Write-Host "Final row count: $finalCount"
This approach helped identify when the script wasn't finding matches and led to discovering the sender vs. recipient column issue.
Script : csv-data-recipentaddress--remover.ps1
Here's the complete working script:
# PowerShell script to remove CSV rows where RecipientAddress matches usernames from a list
# Configuration - Update these paths as needed
$csvFilePath = "data.csv" # Path to your CSV file
$usernameListPath = "usernames.txt" # Path to text file with usernames (one per line)
$outputPath = "filtered_data.csv" # Path for the cleaned CSV output
try {
# Read the CSV file
Write-Host "Reading CSV file: $csvFilePath"
$csvData = Import-Csv -Path $csvFilePath
# Read usernames from file and clean them up
Write-Host "Reading username list: $usernameListPath"
$rawUsernames = Get-Content -Path $usernameListPath
# Clean up the usernames - remove quotes and fix apostrophes
$usernamesToRemove = $rawUsernames | ForEach-Object {
$cleaned = $_.Trim()
# Remove surrounding single quotes if they exist
if ($cleaned.StartsWith("'") -and $cleaned.EndsWith("'")) {
$cleaned = $cleaned.Substring(1, $cleaned.Length - 2)
}
# Fix double apostrophes ('' becomes ')
$cleaned = $cleaned -replace "''", "'"
return $cleaned
}
# Display initial row count
$initialCount = $csvData.Count
Write-Host "Initial row count: $initialCount"
# Check for matches before filtering
$matchingRows = $csvData | Where-Object { $_.RecipientAddress -in $usernamesToRemove }
Write-Host "Found $($matchingRows.Count) rows that match the removal list"

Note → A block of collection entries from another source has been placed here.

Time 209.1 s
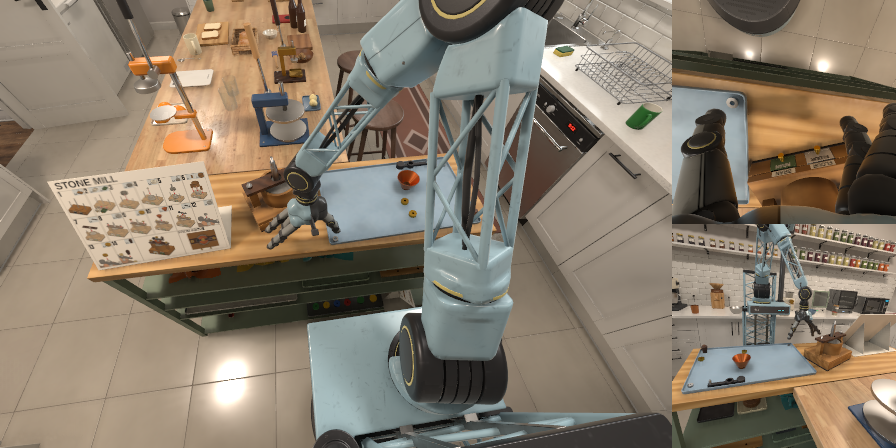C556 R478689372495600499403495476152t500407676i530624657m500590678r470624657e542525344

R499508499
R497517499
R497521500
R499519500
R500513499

# Filter out rows where RecipientAddress matches any username in the list
$filteredData = $csvData | Where-Object {
$_.RecipientAddress -notin $usernamesToRemove
}
# Display results
$finalCount = $filteredData.Count
$removedCount = $initialCount - $finalCount
Write-Host "Rows removed: $removedCount"
Write-Host "Final row count: $finalCount"
# Export the filtered data to new CSV
$filteredData | Export-Csv -Path $outputPath -NoTypeInformation
Write-Host "Filtered CSV saved to: $outputPath"
Write-Host "Operation completed successfully!"
} catch {
Write-Error "An error occurred: $($_.Exception.Message)"
}
Write-Host "`nSummary:"
Write-Host "- Original file: $csvFilePath"
Write-Host "- Username list: $usernameListPath"
Write-Host "- Output file: $outputPath"
Write-Host "- Usernames to remove: $($usernamesToRemove.Count)"
Write-Host "- Rows removed: $removedCount"
Usage
- Create a text file
usernames.txt
with email addresses to exclude (one per line):
user1@company.com
user2@company.com
user3@company.com
- Update the file paths in the script:
$csvFilePath = "email_data.csv"
$usernameListPath = "usernames.txt"
$outputPath = "filtered_email_data.csv"
- Run the script in PowerShell
Handling Different Column Names
If your CSV uses a different column name for recipients, modify the filtering logic:
# For a column named 'ToAddress'
$filteredData = $csvData | Where-Object {
$_.ToAddress -notin $usernamesToRemove
}
# For a column named 'EmailAddress'
$filteredData = $csvData | Where-Object {
$_.EmailAddress -notin $usernamesToRemove
}
Multiple Column Filtering
To filter based on multiple columns:
$filteredData = $csvData | Where-Object {
($_.RecipientAddress -notin $usernamesToRemove) -and
($_.SenderAddress -notin $usernamesToRemove)
}
The script preserves the original CSV file and creates a new filtered version, making it safe to run multiple times with different exclusion lists.